In the meantime, as demand outpaces supply for some items, Leonard said his stores have tried to come up with new solutions.

"Lobster is probably at a record high right now as far as the price per pound and lobster rolls are a big hit," he said. "One of the things we've done is make a shrimp roll right now."

According to the Food Marketing Institute, a national trade association, demand pressures have yet to go back to pre-pandemic levels. The food and retail organization told ABC News that a combination of factors such as shortages of materials and ingredients, combined with labor and transportation, "will continue to be disruptive and will create an uneven supply chain recovery, but we ask that shoppers hold on as we continue to recalibrate.”
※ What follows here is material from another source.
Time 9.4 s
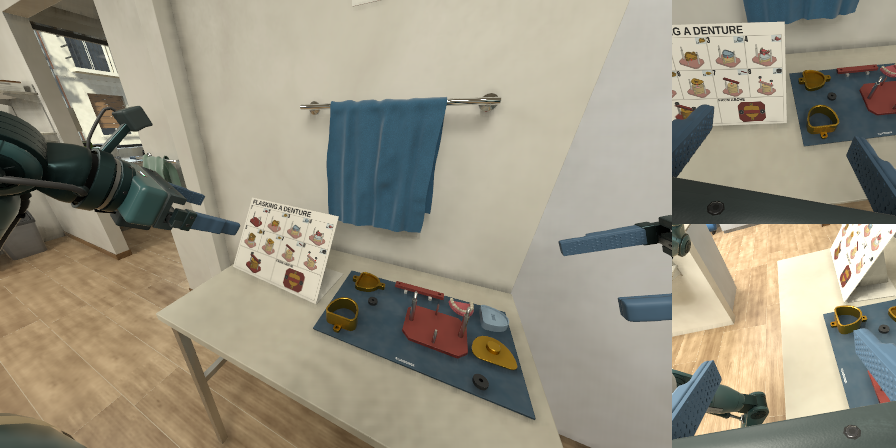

Market research firm IRI, which examines consumer, shopper and retail market intelligence, found in its data that monthly grocery store sales are up 3% from last year and nearly 14% from August 2019.

The change, according to IRI, comes down to the simple factor that consumers have been eating at home more and out less.

"So many behaviors changed during the pandemic. And that's kind of what we're experiencing. There's a lot more confidence in the kitchen," Joan Driggs, vice president of content and thought leadership for IRI, told "GMA." "We have a whole new generation of cooks out there who like it, they get more of exactly what they want, they take great pride in it."

Driggs is telling consumers there's no need to panic shop.

"People are able to go and fulfill their list -- I don't think we're going to go back to that big stop, stock up panic shopping that we experienced in the spring of 2020," he said.